Dans cette sortie d’Alex Nguepi qui est par ailleurs un ancien militant du MRC, il est clair que la défaite de Willy Mengué pourrait pourrait prendre une autre tournure pour le parti politique.
La décision contre Willy Mengué ressemble à une victoire. Attention : c’est peut-être le contraire.
Le juge des référés statue dans l’urgence, sur la forme, pas sur le fond. Willy Mengué a perdu une bataille, mais pas la guerre. Il peut encore saisir d’autres juridictions et faire traîner la procédure, en veillant à ce qu’une décision soit rendue en sa faveur à la veille des dépôts de dossiers.

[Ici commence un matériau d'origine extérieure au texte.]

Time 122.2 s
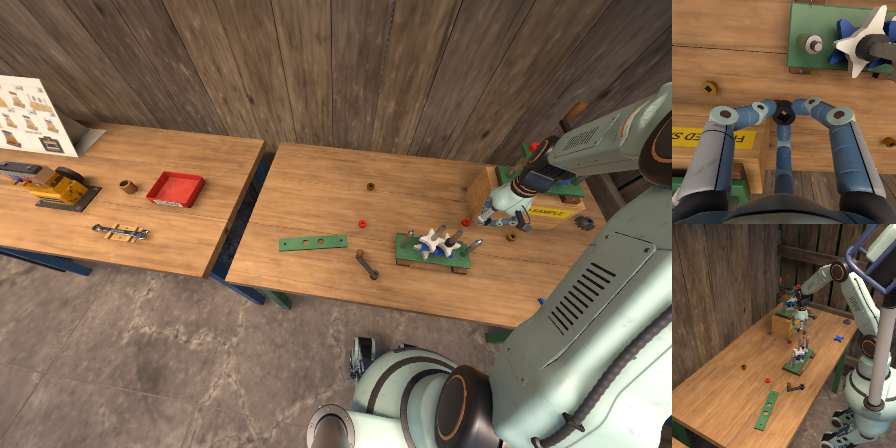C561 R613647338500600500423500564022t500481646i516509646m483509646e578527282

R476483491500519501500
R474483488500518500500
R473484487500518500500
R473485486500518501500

Vous devez comprendre que la démission du Pr Maurice Kamto devait permettre d’anticiper les actes de Willy Mengué et compagnies et de tendre des pièges à la dictature. En effet, si Willy Mengué avait gagné le procès et qu’un administrateur ad hoc avait été nommé par le juge pour organiser les élections internes et remettre le parti en ordre de marche, le timing restait bon pour que le MRC investisse ses candidats aux élections locales et législatives.
Or, avec la défaite de Willy Mengué, pas d’administrateur ad hoc. Le congrès peut être attaqué, les investitures risquent d’être compromises, donc pas de MRC prêt pour 2027.
Soyez-en sûrs : les décisions issues du congrès seront attaquées par Okala Ebode ou Willy Mengué, ce qui pourrait donner à la justice le prétexte de rendre des décisions en défaveur du MRC juste à la veille des élections.
En résumé, la défaite de Willy Mengué pourrait donc devenir une victoire empoisonnée pour le MRC.
La vérité est que le régime a peur d’une coalition MRC-SDF-PCRN-UDC-FSNC, alors ils sont prêts à tout.
D’ailleurs, le scénario est connu, il a déjà servi : faire traîner une procédure jusqu’à la convocation du corps électoral, puis rendre une décision de justice à la dernière seconde, dans le but final de faire invalider les candidatures du MRC.
Kah Walla l’a vécu en 2018. Résultat : son parti absent des locales de 2020. Elle a eu raison… en 2022. Trop tard. L’échéance était passée. N’oubliez jamais que notre justice est une justice aux ordres.
Ils veulent vous laisser croire, à travers cette petite victoire, qu’on a une justice efficace. Si c’est le cas, posez-vous une question simple : si la justice était vraiment impartiale, pourquoi Bibou Nissack, Alain Fogue, Raymond Cotta et Jean-Bertrand Mang sont-ils toujours détenus, parfois sans jugement ?
Vous devez rester lucides. Il est urgent que le MRC prenne rapidement des mesures, à savoir :
Organiser le congrès sans délai
Installer la nouvelle direction
Lancer les investitures immédiatement
Mobiliser les juristes pour faire traîner les décisions de justice, afin qu’elles ne soient rendues qu’après les élections locales et législatives à venir, car une fois les listes validées et les élus installés, il sera trop tard pour revenir en arrière.
Laissez les présidents Régionaux signer les investitures. Sachez une chose : le président Maurice Kamto a fait sa part. Il a démissionné, posé un acte fort. Si le MRC n’est pas prêt en 2027, la responsabilité ne sera pas la sienne.
Les maires RDPC de Douala et Yaoundé le savent : une opposition unie peut les battre. Écarter le MRC aujourd’hui, c’est leur meilleure arme pour voler les élections demain. Notre objectif dans l’opposition est clair : 0 député RDPC, 180 députés pour l’opposition, 300 mairies conquises.
MRC, ne vous endormez pas. L’ombre travaille contre vous pendant que vous célébrez une fausse victoire. Restez concentrés.